Current location: Home> Ai News

OpenAI bot accused of launching DDoS attacks on small e-commerce websites and stealing data

Author: LoRA Time: 11 Jan 2025 439

Recently, Trilegangers CEO Oleksandr Tomchuk received an alert that his company's e-commerce site was down. After investigating, he discovered that the culprit was a bot from OpenAI that was relentlessly trying to crawl his entire massive website. The website has more than 65,000 products, and each product has a page with at least three photos. OpenAI sent "tens of thousands" of server requests in an attempt to download the entire contents, hundreds of thousands of photos and their detailed descriptions.

Tomchuk said that OpenAI's crawler was taking down their website, which was basically a DDoS attack. The company sells 3D object files as well as photos - from hands to hair, skin and full bodies - to 3D artists, video game makers and anyone who needs to digitally recreate real human features.

Trilegangers' website is its business. The company has spent more than a decade building what it calls the web's largest database of "digital avatars," 3D image files scanned from real human models.

Tomchuk's team, which is based in Ukraine but also licensed by the U.S. city of Tampa, Florida, has a terms of service page on its website that prohibits bots from taking its images without permission. But that alone didn't make a difference. Websites must use a properly configured robot.txt file with tags that explicitly tell OpenAI's robot GPTBot not to disturb the website.

openai-crawler-log-2-e1736526937976.jpg

Robot.txt, also known as the Robot Exclusion Protocol, was created to tell search engines what content a website should not crawl when indexing a web page. OpenAI says on its information page that it respects such files when configured with its own set of no-crawl tags, but it also warns that it may take up to 24 hours for its robots to recognize updated robot.txt files .

Tomchuk said that if a website doesn't use robot.txt correctly, OpenAI and other companies think they can scrape the data as they please. This is not an optional system.

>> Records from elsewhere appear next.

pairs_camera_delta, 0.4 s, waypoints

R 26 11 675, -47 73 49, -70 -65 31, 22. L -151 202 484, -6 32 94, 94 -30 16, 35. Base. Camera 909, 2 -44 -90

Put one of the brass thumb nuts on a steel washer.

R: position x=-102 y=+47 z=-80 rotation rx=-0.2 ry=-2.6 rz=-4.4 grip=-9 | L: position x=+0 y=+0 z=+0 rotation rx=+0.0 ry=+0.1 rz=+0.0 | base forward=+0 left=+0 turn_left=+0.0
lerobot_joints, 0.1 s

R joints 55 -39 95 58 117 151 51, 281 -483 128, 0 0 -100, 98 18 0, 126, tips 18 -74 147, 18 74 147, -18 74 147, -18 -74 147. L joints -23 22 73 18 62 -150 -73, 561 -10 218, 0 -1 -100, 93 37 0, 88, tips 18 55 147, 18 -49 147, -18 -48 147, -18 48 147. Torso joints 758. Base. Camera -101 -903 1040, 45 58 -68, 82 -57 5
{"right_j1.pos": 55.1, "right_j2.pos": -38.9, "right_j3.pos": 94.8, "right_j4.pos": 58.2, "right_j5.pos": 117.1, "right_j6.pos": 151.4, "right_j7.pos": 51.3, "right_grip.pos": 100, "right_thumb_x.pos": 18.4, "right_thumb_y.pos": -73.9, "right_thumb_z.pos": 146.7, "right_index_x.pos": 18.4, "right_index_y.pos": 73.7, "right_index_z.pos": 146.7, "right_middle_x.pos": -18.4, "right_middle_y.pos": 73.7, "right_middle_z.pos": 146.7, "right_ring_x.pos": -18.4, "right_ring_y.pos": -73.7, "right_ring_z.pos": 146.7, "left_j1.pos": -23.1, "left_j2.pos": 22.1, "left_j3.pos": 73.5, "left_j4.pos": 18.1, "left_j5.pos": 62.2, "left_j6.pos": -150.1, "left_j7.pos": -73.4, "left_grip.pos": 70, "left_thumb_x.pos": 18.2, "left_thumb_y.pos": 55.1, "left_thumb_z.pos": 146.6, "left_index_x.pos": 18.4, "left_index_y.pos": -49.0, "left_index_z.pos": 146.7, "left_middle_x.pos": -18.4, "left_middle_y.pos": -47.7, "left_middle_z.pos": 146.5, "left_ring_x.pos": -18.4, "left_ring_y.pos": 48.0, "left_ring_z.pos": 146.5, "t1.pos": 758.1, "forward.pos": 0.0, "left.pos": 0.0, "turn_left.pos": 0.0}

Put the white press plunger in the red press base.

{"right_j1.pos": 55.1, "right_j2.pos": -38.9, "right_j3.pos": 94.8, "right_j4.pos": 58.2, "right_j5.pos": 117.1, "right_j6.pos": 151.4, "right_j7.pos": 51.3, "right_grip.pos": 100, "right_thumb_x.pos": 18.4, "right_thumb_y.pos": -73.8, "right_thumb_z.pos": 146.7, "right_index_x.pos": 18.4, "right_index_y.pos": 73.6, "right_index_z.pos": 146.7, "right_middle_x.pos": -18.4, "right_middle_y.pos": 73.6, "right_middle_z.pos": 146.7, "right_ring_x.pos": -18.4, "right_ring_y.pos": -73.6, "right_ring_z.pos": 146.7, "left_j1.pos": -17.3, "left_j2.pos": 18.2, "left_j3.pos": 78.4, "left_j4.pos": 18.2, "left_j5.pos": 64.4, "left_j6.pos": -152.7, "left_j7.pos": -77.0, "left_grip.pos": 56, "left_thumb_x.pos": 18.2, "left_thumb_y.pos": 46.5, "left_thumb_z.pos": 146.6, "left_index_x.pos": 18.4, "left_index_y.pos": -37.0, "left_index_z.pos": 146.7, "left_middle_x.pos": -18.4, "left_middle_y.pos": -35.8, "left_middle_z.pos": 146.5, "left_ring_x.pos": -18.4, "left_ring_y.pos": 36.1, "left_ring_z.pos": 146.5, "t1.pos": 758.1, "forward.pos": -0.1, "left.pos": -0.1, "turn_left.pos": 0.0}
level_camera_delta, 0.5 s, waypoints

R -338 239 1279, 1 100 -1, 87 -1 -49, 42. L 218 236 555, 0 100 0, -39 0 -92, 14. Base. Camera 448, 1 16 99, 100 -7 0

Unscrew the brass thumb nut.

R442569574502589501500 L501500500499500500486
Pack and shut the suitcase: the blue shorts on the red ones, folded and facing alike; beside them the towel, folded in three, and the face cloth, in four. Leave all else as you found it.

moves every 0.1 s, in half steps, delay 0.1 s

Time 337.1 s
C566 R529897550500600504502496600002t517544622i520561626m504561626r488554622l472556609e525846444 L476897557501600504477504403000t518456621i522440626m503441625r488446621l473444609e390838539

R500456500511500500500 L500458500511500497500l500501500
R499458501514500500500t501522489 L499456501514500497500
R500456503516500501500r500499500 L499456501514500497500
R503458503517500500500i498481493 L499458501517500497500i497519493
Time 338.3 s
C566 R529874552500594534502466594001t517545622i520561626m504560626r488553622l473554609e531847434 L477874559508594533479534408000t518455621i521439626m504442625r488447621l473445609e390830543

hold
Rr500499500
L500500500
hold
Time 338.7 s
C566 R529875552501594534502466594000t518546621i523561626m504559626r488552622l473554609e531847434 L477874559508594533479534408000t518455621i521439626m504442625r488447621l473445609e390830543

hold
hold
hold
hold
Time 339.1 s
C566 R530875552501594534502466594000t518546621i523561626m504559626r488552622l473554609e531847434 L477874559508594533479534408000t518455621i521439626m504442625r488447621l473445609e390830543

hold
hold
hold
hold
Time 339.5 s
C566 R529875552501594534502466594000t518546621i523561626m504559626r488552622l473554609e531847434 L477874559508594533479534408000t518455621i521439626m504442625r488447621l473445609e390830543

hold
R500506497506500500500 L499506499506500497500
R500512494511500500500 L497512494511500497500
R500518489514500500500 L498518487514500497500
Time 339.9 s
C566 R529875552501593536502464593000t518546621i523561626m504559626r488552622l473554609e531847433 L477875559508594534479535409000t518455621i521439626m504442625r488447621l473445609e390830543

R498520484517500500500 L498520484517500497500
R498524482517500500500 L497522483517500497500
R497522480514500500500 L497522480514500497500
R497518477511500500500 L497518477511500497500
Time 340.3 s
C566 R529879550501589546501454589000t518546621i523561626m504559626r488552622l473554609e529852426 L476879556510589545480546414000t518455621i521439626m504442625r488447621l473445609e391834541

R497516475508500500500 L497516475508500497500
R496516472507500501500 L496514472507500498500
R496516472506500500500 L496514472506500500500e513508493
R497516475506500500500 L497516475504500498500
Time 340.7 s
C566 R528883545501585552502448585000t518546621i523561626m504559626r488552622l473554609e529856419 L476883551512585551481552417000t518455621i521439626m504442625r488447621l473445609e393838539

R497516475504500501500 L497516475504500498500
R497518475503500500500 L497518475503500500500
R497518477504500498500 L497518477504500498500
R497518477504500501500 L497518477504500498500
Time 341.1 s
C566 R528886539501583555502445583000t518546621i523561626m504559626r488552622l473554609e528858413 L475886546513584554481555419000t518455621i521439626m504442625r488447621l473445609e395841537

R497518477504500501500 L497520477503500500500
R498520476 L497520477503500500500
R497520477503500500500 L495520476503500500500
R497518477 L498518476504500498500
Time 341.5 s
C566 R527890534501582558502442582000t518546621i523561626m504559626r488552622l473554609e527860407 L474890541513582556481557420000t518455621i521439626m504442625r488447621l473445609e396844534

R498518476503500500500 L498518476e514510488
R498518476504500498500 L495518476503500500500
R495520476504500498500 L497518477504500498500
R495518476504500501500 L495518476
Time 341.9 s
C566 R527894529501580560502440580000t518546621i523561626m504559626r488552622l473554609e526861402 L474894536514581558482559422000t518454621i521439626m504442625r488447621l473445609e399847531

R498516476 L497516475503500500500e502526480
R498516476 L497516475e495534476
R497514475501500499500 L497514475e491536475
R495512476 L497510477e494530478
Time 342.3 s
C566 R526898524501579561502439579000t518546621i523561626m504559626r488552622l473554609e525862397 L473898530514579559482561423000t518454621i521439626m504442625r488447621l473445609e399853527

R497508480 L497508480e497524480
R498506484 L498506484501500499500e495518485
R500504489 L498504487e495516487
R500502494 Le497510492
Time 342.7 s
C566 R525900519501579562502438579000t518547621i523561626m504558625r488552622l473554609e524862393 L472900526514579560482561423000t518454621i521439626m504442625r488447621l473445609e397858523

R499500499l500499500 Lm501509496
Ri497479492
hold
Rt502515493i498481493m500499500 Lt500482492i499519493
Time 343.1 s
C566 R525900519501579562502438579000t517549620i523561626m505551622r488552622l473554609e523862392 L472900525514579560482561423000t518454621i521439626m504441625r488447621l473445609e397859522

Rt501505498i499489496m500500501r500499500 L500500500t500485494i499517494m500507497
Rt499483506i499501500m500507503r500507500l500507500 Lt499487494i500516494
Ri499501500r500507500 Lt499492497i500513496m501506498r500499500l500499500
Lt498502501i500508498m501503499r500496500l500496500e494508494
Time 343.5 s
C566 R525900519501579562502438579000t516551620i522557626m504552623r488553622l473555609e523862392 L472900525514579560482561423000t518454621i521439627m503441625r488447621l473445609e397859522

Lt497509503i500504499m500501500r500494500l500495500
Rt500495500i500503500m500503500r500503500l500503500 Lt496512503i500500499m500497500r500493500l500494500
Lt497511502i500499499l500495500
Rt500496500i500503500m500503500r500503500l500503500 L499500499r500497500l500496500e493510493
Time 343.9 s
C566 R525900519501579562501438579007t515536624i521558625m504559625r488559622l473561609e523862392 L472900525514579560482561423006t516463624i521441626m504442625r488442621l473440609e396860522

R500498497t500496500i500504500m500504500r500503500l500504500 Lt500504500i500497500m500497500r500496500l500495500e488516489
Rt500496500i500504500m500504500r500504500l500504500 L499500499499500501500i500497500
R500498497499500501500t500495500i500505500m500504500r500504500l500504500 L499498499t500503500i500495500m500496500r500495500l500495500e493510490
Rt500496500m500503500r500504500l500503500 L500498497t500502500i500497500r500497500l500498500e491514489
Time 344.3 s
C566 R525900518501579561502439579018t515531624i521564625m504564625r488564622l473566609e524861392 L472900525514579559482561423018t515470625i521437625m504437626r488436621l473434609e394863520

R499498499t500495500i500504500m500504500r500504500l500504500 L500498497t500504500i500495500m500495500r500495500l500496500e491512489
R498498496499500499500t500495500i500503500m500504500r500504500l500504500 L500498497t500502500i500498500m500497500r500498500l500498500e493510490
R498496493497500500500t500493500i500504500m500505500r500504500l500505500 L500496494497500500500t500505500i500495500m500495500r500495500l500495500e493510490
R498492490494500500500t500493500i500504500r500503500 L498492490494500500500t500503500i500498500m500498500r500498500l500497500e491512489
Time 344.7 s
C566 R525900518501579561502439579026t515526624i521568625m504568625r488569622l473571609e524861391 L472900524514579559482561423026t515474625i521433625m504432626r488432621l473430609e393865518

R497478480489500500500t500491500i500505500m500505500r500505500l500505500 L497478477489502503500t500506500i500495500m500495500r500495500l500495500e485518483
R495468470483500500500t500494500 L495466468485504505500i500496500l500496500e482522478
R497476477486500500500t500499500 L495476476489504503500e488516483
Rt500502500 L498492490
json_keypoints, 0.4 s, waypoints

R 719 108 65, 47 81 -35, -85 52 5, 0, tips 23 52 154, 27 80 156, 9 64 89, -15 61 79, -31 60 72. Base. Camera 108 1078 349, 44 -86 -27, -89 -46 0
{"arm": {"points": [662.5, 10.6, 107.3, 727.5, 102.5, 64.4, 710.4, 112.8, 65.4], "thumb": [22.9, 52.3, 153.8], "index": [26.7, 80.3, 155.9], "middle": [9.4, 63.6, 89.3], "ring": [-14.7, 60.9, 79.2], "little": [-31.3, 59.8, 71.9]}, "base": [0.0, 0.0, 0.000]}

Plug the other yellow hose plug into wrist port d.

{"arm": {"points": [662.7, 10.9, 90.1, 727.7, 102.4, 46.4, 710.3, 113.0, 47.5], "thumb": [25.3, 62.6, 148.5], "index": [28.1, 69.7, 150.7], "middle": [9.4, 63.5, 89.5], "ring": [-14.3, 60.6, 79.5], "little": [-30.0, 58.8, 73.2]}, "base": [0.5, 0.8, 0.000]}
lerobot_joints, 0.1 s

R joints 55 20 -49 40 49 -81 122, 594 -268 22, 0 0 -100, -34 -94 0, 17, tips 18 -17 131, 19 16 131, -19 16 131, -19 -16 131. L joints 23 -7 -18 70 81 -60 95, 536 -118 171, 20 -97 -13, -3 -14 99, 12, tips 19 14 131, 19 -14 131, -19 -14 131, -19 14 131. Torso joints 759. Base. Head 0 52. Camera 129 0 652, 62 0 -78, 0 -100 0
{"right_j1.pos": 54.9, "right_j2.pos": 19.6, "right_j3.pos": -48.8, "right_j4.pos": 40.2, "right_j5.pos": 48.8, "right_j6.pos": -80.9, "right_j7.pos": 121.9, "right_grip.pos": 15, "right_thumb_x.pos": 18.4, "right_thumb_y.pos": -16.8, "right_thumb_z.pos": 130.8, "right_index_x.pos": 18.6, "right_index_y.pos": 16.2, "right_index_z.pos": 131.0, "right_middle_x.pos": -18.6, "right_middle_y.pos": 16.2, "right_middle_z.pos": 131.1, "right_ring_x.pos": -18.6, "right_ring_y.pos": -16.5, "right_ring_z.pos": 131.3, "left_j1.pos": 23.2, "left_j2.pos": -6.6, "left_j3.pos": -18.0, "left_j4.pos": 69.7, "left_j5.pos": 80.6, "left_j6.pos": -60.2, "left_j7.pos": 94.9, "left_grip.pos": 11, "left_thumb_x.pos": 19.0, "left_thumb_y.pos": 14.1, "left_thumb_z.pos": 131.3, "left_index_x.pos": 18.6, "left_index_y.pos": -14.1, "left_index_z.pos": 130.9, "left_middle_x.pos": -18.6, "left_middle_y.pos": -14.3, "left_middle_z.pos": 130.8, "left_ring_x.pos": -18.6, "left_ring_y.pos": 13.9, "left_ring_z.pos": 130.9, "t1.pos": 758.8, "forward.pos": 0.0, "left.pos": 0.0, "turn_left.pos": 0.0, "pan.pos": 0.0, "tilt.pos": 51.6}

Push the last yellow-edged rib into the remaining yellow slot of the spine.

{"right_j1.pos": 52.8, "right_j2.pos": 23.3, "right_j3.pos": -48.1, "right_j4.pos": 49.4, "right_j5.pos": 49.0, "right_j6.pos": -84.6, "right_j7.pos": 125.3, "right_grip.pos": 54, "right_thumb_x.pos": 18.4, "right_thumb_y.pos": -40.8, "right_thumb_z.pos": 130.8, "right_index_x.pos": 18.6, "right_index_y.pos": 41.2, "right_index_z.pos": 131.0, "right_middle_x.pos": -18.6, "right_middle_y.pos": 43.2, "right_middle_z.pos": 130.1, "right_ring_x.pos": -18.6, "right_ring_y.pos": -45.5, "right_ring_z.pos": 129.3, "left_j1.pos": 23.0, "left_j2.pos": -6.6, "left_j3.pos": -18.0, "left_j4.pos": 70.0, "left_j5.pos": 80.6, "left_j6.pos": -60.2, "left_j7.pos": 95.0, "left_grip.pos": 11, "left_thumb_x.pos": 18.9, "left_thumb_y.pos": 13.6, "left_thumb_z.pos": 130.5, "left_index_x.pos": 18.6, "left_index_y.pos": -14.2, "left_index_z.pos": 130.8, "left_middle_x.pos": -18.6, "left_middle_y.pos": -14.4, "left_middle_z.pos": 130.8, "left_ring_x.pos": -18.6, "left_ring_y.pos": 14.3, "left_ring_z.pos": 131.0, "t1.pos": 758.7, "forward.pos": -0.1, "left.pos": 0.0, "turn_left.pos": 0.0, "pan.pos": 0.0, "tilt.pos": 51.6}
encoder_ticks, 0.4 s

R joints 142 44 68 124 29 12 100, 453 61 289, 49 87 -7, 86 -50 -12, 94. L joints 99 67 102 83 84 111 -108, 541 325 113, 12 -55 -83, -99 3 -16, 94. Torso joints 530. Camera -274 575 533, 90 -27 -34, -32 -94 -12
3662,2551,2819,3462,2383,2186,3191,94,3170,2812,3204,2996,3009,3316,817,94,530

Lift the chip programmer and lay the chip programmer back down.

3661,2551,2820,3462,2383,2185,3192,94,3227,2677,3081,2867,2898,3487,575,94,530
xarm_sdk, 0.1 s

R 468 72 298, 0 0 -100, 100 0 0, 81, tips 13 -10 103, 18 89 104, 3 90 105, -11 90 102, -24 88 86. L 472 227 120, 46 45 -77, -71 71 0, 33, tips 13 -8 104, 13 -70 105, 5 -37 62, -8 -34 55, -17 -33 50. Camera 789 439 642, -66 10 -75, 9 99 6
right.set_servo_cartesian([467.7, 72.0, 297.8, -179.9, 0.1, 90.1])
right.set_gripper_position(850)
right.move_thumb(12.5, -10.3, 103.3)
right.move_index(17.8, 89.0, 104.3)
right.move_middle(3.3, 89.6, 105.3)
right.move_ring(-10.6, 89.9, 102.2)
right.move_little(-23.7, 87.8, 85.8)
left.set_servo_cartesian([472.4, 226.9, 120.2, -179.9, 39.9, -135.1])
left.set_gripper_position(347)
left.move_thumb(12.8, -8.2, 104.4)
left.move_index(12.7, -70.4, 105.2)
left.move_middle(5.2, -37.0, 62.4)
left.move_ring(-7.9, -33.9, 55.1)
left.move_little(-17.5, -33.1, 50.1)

To make matters worse, not only was Trilegangers forced offline by OpenAI's bot during U.S. business hours, but Tomchuk expected a significant increase in his AWS bill due to all the bot's CPU and download activity.

Robot.txt is not a foolproof solution either. AI companies voluntarily comply with it. Last summer, another AI startup, Perplexity, famously came under the scrutiny of a Wired investigation over some evidence that Perplexity wasn't complying with it.

Tomchuk said he couldn't find a way to contact OpenAI and ask. OpenAI did not respond to TechCrunch's request for comment. OpenAI has so far failed to provide its long-promised opt-out tools.

For Triplegangers, this is a particularly thorny issue. "We're in a business where rights issues are pretty serious because we're scanning real people," he said. Under laws such as Europe's GDPR, "They can't just take photos of anyone online and use them."

hacker, cyber attack, writing code

Ironically, the OpenAI bot's greed made the Triplegangers realize just how exposed it was. He said if it had scratched more gently, Tomchuk would never have known.

"It's scary because these companies appear to be exploiting a loophole to scrape data and they say 'if you update your robot.txt with our tags, you can opt out,'" Tomchuk said, but that leaves businesses It is the Lord's responsibility to know how to stop them.

He wants other small online businesses to know that the only way to find out if an AI bot is stealing a website's copyrighted assets is to proactively look for it. He's certainly not the only one to be terrorized by an AI robot. Other website owners recently told Business Insider how OpenAI bots disrupted their sites and increased their AWS bills.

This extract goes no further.